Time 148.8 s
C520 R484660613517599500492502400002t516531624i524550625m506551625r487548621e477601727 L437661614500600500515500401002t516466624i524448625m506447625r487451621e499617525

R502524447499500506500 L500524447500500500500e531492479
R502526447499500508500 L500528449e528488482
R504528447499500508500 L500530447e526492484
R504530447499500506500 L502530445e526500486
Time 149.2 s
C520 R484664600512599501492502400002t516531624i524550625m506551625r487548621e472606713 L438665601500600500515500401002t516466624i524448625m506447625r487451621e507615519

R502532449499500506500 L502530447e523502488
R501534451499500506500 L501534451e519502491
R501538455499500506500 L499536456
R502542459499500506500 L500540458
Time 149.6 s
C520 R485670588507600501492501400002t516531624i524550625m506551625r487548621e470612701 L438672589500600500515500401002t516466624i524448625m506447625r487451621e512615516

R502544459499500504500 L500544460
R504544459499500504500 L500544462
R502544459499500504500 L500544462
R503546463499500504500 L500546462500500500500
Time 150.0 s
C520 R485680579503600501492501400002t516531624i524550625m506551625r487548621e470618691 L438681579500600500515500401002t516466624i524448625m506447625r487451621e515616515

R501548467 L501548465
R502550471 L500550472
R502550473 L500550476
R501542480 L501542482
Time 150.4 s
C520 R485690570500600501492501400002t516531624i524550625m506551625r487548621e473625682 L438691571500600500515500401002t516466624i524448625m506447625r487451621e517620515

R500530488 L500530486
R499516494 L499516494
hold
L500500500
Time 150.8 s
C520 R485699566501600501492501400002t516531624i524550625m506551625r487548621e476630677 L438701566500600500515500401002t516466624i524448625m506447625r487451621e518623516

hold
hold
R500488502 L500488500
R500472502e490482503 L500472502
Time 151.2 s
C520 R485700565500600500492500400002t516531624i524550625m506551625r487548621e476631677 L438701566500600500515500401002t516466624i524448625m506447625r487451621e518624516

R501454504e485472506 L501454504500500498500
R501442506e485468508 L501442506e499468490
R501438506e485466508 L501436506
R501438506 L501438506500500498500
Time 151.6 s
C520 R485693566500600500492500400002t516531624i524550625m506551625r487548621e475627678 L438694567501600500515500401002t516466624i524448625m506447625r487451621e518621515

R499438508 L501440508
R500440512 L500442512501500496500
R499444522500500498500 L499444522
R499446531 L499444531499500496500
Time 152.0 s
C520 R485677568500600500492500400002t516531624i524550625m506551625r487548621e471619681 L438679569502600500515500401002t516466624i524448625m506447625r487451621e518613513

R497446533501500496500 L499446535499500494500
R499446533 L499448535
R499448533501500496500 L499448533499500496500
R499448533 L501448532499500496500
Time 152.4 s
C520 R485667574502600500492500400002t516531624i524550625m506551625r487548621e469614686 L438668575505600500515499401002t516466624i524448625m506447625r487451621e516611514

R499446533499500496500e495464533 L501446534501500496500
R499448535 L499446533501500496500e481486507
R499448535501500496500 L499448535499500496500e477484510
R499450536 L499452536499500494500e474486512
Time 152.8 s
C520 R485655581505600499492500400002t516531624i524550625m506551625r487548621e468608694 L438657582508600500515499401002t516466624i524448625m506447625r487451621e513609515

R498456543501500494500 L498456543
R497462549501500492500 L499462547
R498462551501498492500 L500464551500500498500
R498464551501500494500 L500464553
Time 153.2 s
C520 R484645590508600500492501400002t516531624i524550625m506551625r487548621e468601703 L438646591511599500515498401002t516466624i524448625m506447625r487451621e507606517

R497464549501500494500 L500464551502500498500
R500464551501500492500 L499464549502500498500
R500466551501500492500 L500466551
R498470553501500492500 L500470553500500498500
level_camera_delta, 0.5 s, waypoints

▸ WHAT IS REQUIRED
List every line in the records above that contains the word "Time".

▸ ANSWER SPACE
Time 148.8 s
Time 149.2 s
Time 149.6 s
Time 150.0 s
Time 150.4 s
Time 150.8 s
Time 151.2 s
Time 151.6 s
Time 152.0 s
Time 152.4 s
Time 152.8 s
Time 153.2 s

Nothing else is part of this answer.